帰国報告
皆でそろった晩餐の中で、ハリーから、事情通のローデットとクリストンにワイバーンを飼育する土地付き建物の当てについて相談する。
「少なくとも王都の中には無理ですね。街中の敷地にワイバーンが離着陸すると騒動になります。いくら従魔の証があっても、王都上空を飛ぶのは禁止です。ロック鳥でも低空ですぐそばをという制限がありますよね。ワイバーンの大きさでハリー様の近くを歩かせたり低空飛行させたりするほどの広い道はほとんどありませんし、この屋敷の前の道でも無理です」
「王都の城壁内は無理なので、従魔屋のように外に敷地を持つのが良いのでしょうが、彼らのように商売で無く敷地を管理すること、自由にえさを取りに行かせるにも騒動になりえることを踏まえると、山や森に近いところでないと問題になりますね。となると、既に存在する屋敷を購入するという選択肢は無いですね。王都から日帰りできる範囲で、騒動になる隣家のない孤立した別荘のようなものは無いですから」
「うーん、どこかに土地を買って小屋でも建てるしかないのか」
「はい。ただ、王都から日帰りの範囲は王領で王家直轄地ですので、勝手にはできませんね」
「ヴァーヴ伯爵領にでも引っ越さないとダメなのかな・・・」
「明日に王城に行くときに誰かに相談しようか」
という結論になる。
食事の後も、屋敷内の祠それぞれにもお礼をしたり、カーラのところに溜まった呪いの魔道具の≪解呪≫をしながら、新しく増えた仲間たちへの魔道具の相談をしたり、ずっと留守番で職人作業をしたことで上級になったリリーの毛皮処理技術で、皆の革鎧の修繕を頼んだり、忙しい日になった。

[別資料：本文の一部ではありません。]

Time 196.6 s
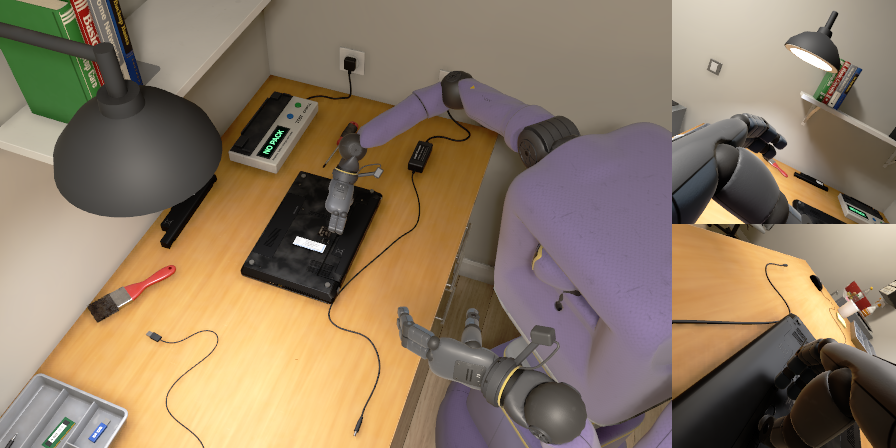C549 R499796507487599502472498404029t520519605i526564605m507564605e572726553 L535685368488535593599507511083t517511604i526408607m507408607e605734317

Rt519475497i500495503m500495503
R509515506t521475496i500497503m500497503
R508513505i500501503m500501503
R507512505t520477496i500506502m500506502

翌朝は、ハリーとローデットを連れて約束の時間に登城すると、今回は謁見室ではなく、会議室に案内される。
何か秘密の話になるのかと緊張するサラ。ハリーとローデットも同席してよいとも言われ、今日は簡易的な面会になるので、と官僚に言われる。
しばらくすると、国王と宰相がそろって部屋に入ってくる。